Your code should output the following two files:
  * ''predictions.txt'' with your predictions - $1$ or $0$ for each sequence. One prediction per line.
  * ''accuracy.txt'' with the quality of your predictions. Include five lines with the following values.
    - The number of correct predictions.
    - The number of wrong predictions.
    - The accuracy of your predictions.
    - The precision of your predictions.
    - The recall of your predictions.
    More details on those statistics may be found on [[https://en.wikipedia.org/wiki/Confusion_matrix|this Wikipedia page]].
===== Scoring =====

Your program should run in linear time with respect to input and should consume only a linear amount of memory. Submitting a code that does not compile may result in significant point reduction.

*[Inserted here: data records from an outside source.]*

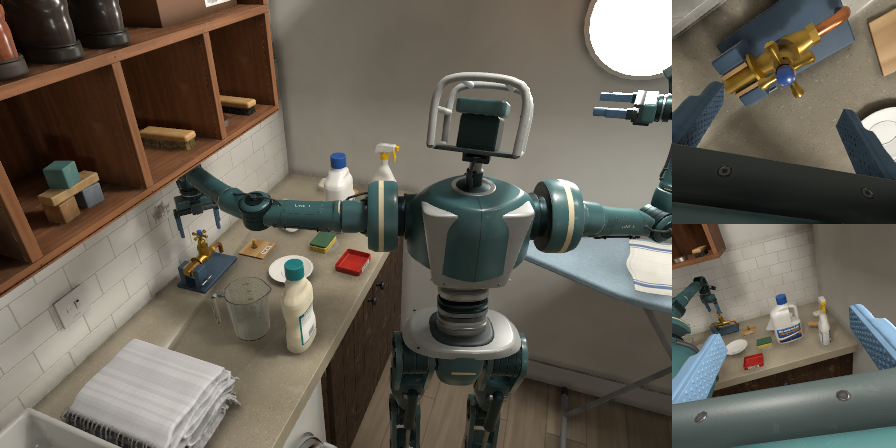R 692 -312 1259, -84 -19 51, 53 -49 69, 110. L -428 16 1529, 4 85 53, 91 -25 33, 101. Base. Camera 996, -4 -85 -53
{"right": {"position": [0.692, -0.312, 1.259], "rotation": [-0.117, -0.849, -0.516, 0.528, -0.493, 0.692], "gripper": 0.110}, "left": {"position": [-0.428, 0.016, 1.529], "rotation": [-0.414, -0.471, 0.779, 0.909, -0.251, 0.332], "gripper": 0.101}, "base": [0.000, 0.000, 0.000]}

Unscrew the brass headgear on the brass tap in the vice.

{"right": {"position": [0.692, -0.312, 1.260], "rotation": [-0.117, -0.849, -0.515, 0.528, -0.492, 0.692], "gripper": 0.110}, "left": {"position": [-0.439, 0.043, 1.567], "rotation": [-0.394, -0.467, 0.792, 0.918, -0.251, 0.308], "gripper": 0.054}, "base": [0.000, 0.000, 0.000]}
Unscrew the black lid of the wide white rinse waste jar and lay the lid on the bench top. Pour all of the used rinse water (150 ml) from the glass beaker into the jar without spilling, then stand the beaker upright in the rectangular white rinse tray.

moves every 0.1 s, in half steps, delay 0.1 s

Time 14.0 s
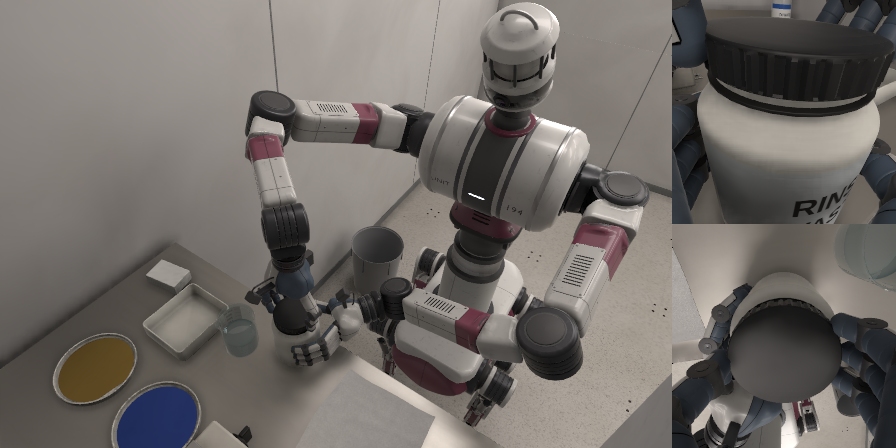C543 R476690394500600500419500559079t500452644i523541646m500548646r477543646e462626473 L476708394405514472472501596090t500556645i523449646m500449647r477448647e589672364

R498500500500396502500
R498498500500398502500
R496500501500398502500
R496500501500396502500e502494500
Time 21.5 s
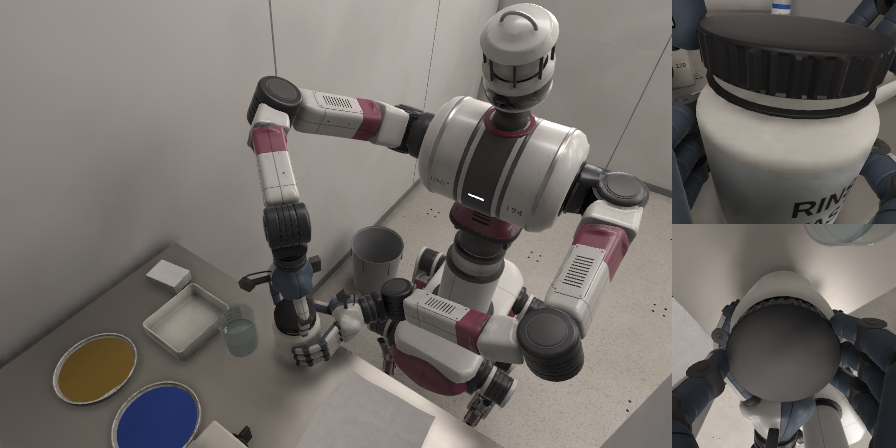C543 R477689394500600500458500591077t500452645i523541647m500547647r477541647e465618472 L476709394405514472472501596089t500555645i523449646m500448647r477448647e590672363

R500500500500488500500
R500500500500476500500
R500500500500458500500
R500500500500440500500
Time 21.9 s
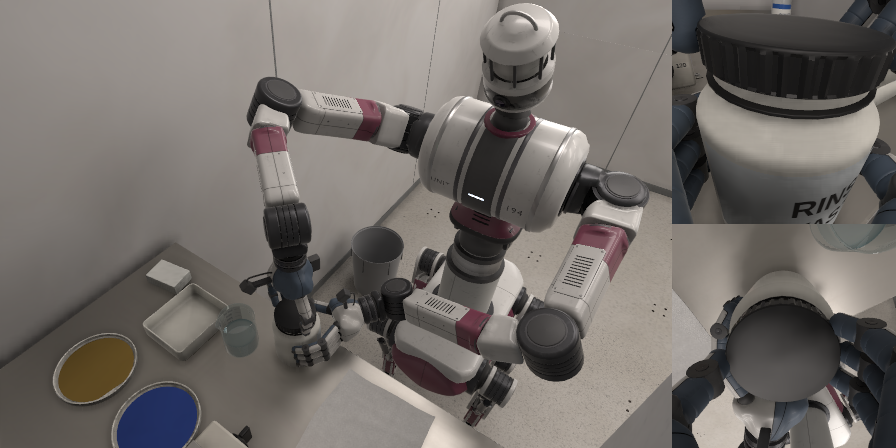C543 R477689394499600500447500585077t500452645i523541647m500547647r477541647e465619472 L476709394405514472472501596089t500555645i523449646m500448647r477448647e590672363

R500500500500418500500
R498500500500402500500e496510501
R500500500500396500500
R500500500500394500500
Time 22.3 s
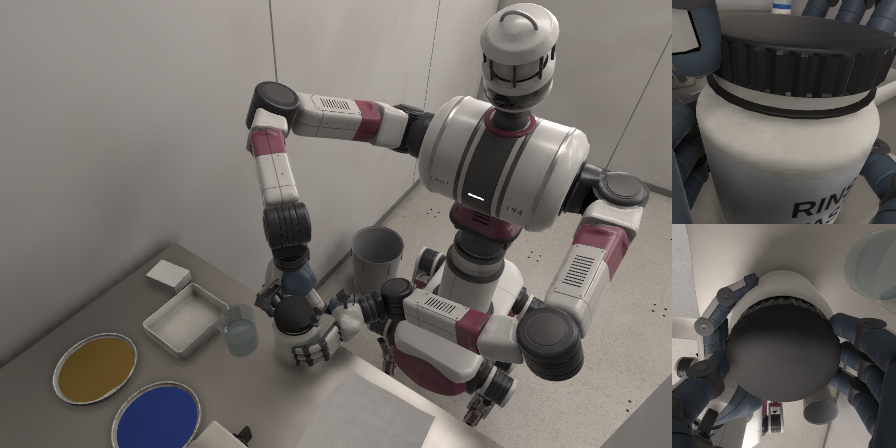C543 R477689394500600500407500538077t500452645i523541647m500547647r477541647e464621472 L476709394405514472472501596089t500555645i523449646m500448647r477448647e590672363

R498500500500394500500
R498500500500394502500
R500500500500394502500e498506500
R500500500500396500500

===== External libraries =====

The alignment implementation must be solely your own work. However, you can use any external library for calculating the confusion matrix statistics. In Python, the [[https://github.com/sepandhaghighi/pycm|pycm]] library may be handy, in Java the [[https://github.com/haifengl/smile|smile]] library provides some tools for calculating those statistics. If you need anything else, ask me in advance.

===== Hints =====

  * Be careful with sums and products of small numbers.
  * On the provided dataset, expect accuracy near to $100\,\%$.